A big auction day for Bo Bartlett fans
Not to be overlooked in the hullaballoo about Sunday's auction of art once owned by disgraced HealthSouth CEO Richard Scrushy is the fact that the sale represents a rare opportunity for fans of American realist artist Bo Bartlett to bid on 50 of his works.
Not to be overlooked in the hullaballoo about Sunday's auction of art once owned by disgraced HealthSouth CEO Richard Scrushy is the fact that the sale represents a rare opportunity for fans of American realist artist Bo Bartlett to bid on 50 of his works.
Bartlett, 55, who was educated at the Pennsylvania Academy of the Fine Arts and spent time in Philadelphia as a portrait artist, has many longtime admirers here who are eager for a chance to acquire his work, said Anne Henry of Freeman's Auction House, where both Bartlett and Scrushy are part of the big annual spring sale of modern and contemporary art.
The Bartletts were acquired from one person - unidentified - who has put his entire collection on the block.
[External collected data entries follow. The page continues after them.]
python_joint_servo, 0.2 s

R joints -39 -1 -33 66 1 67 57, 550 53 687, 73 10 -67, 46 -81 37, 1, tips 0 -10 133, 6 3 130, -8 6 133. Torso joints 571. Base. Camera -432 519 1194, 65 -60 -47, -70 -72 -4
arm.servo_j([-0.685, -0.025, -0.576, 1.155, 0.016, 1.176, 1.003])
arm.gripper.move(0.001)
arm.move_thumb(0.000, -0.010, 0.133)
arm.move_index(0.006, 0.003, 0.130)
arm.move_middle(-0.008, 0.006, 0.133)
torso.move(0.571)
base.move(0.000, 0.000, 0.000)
The work, done in classic PAFA-trained figurative style, in the tradition of Thomas Eakins and Andrew Wyeth, includes self-portraits, portraits of women, nudes, studies for larger works, gouaches or oils that, Bartlett noted in an e-mail, "were either done as studies for major paintings, or were done as quick narrative exercises painted from life." The works carry estimated values ranging from $1,000 to $15,000.
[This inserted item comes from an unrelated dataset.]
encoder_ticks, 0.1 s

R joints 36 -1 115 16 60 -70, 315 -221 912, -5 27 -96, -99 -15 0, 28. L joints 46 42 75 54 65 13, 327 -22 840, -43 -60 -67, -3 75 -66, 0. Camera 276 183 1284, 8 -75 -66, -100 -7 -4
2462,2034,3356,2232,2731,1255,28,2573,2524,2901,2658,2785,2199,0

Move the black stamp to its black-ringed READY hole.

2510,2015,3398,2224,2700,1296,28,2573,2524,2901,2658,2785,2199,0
Bartlett, who lives with his wife in Maine, Georgia and on an island in the Puget Sound, wrote this about the sale: "Auctions are a complicated aspect of the Art World. Auctions can effect the artists market in an artificial way for better or for worse. ... There are some very strong pieces in this body of work, including some of my all time favorite drawings ...
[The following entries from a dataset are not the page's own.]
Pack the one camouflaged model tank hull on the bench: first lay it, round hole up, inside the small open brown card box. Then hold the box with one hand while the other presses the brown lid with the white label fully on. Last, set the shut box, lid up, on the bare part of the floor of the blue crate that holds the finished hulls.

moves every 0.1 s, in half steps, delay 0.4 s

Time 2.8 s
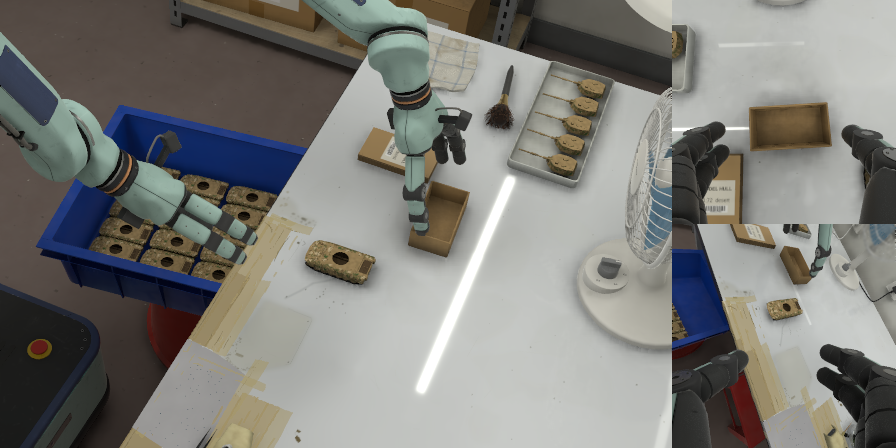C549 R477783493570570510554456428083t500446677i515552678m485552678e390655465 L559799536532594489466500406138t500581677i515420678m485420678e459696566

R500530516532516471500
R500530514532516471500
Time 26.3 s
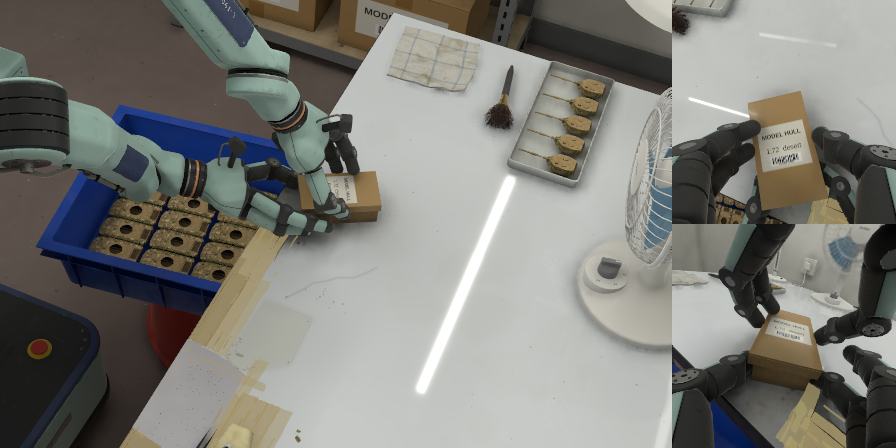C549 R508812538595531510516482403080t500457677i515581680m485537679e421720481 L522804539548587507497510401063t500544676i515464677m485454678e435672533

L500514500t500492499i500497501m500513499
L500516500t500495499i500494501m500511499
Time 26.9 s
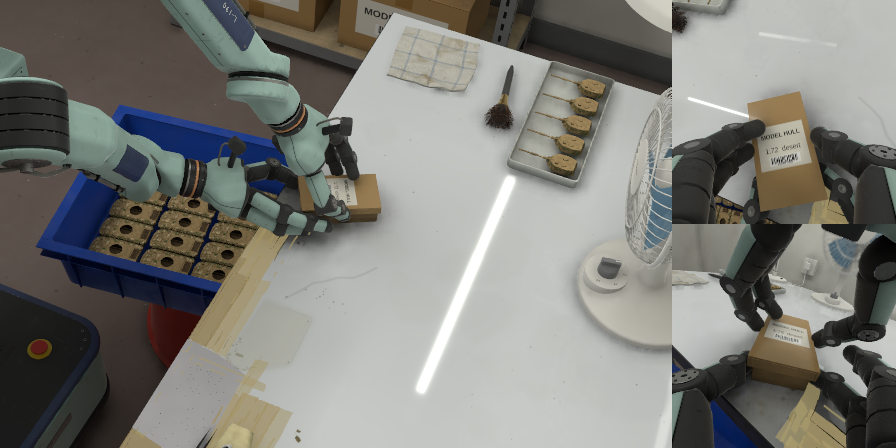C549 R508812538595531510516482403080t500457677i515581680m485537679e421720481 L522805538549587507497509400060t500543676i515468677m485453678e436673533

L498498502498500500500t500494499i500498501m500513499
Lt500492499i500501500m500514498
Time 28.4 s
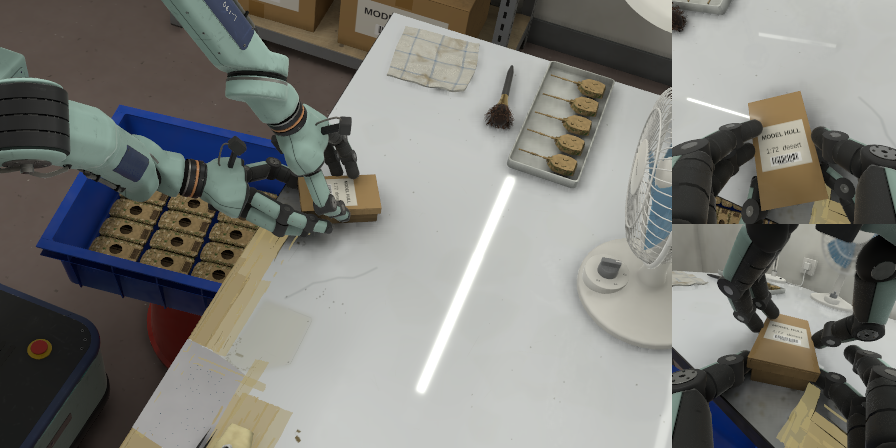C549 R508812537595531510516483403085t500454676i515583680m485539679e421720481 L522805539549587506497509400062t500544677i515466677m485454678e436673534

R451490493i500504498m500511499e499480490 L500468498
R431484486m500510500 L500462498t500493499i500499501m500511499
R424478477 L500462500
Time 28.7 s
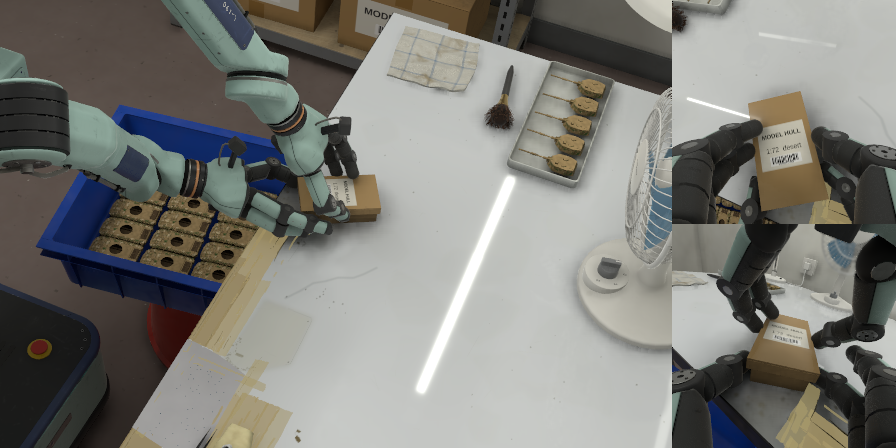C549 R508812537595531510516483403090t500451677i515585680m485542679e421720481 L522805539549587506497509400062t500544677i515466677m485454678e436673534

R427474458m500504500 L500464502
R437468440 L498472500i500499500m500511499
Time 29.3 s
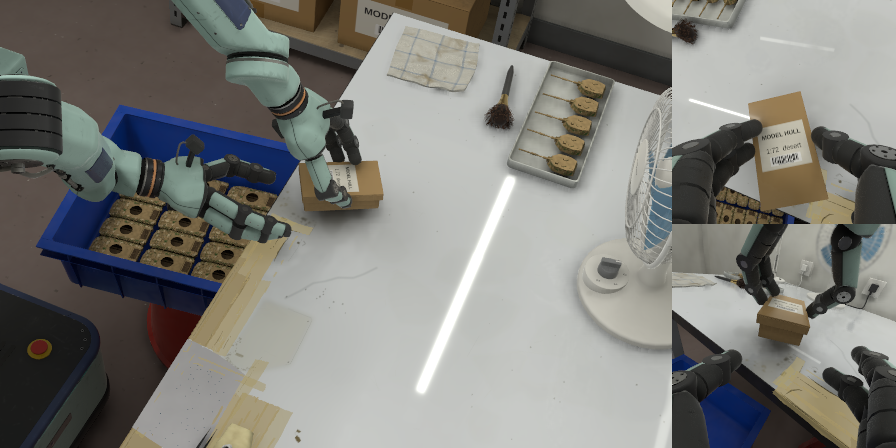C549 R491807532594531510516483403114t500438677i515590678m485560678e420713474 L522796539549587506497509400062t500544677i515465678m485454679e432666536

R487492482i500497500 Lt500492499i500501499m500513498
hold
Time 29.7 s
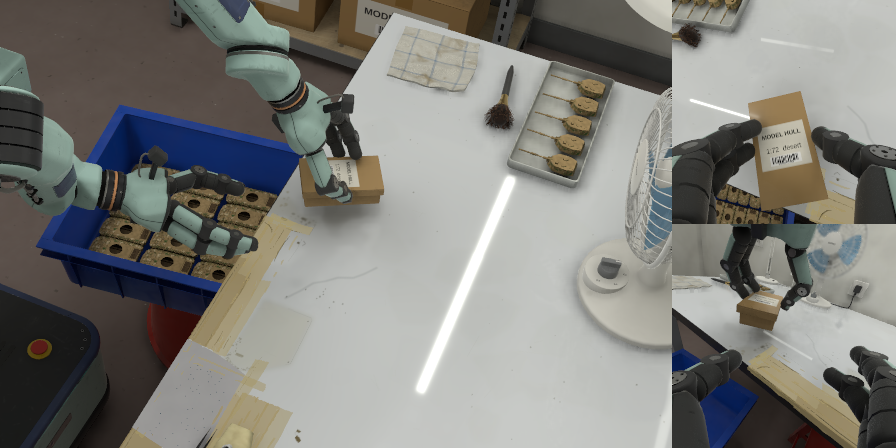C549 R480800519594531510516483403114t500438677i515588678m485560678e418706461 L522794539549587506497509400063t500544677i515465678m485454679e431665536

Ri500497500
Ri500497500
"Since 1981, (my first year out of the Academy) when I began showing with Marion Locks, the prices for my work have risen steadily. .... Since the downturn, most all artists prices have seen a dip in sales and paintings often sell for a percentage off or a pre-discribed discount; auctions often offer some of the biggest bargains .... An artist has little control of what happens at auctions. I love Philly and Philly has always been appreciative of my work.
"... Not long before his death, Andrew Wyeth said to me, 'I believe in objects.' Painters and their collectors believe in objects, they share a commonality, in their love for beauty and their placement of meaning in the aesthetic experience. I hope the auction goes well, for my work, for the collector auctioning the work, and for the many new collectors who'll be going home with a piece of my soul."